= Anavamadarshin =

13th-century Buddhist monk

Anavama-darshin (IAST: Anavamadarśin) (Note: Also known as Anavamadarśin Saṅgha-rāja, Anavamadarshi Mahathera, and Anomadassi Mahāsāmi), also known by his Pali name Anomadassi (fl. 1241 CE), was a Buddhist monk and author from Dambadeniya in present-day Sri Lanka. He is best known as the author of the Sanskrit astrological treatise Daivajna-Kamadhenu.

== Biography ==

Anavama-darshin was a Buddhist monk associated with the Hattha-vanagalla (Hasta-vanagalya) Mahavihara, a monastery located in present-day Western Province. As the leader (mahāsāmi) of this monastery, he had close contact with and received favours from king Parakramabahu II of Dambadeniya. According to Chulavamsa, the king, through his minister Devapiti-raja, commissioned the construction of a three-storey pāsāda (mansion) at the monastery, "at great cost". The king also arranged repairs to its shrines and the erection of a cetiya there.

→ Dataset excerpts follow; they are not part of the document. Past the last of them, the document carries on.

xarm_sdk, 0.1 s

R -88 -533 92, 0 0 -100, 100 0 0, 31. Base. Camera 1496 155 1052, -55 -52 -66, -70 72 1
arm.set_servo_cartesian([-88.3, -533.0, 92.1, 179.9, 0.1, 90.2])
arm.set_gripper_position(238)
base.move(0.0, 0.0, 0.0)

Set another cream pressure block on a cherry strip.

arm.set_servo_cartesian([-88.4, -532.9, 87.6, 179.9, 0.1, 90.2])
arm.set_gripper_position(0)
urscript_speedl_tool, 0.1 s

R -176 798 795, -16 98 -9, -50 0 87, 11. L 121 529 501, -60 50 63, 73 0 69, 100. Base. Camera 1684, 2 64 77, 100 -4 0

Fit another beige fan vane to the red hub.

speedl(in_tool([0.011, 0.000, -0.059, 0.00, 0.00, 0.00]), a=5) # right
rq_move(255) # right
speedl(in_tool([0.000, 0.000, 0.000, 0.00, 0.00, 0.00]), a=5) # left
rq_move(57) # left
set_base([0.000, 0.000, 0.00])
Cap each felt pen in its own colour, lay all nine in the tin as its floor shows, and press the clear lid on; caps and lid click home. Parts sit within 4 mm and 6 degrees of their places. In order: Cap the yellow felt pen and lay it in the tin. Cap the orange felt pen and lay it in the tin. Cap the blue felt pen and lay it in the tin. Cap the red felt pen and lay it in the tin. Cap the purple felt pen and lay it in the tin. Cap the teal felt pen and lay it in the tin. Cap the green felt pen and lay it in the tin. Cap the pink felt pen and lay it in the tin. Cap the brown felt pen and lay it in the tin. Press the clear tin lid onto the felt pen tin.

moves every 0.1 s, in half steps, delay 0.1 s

One of Anavama-darshin's pupils, whose name is not known, wrote the Pali-language Hattha-vanagalla-vihāra-vaṃsa, a history of the monastery at his request.

== Works ==

In 1241, Anavama-darshin composed Daivajñā-Kāmadhenu, sourcing information from other authors such as Varahamihira and Bhoja-raja. This book is the most important Sanskrit-language astrological text from present-day Sri Lanka. It deals with omens, jataka, muhurta, and prashna.

Some scholars, such as Charles Godakumbura, also attribute the authorship of the Sinhalese grammar Sidat-sangara to Anavama-darshin. Paropakāra, another work attributed him is now lost.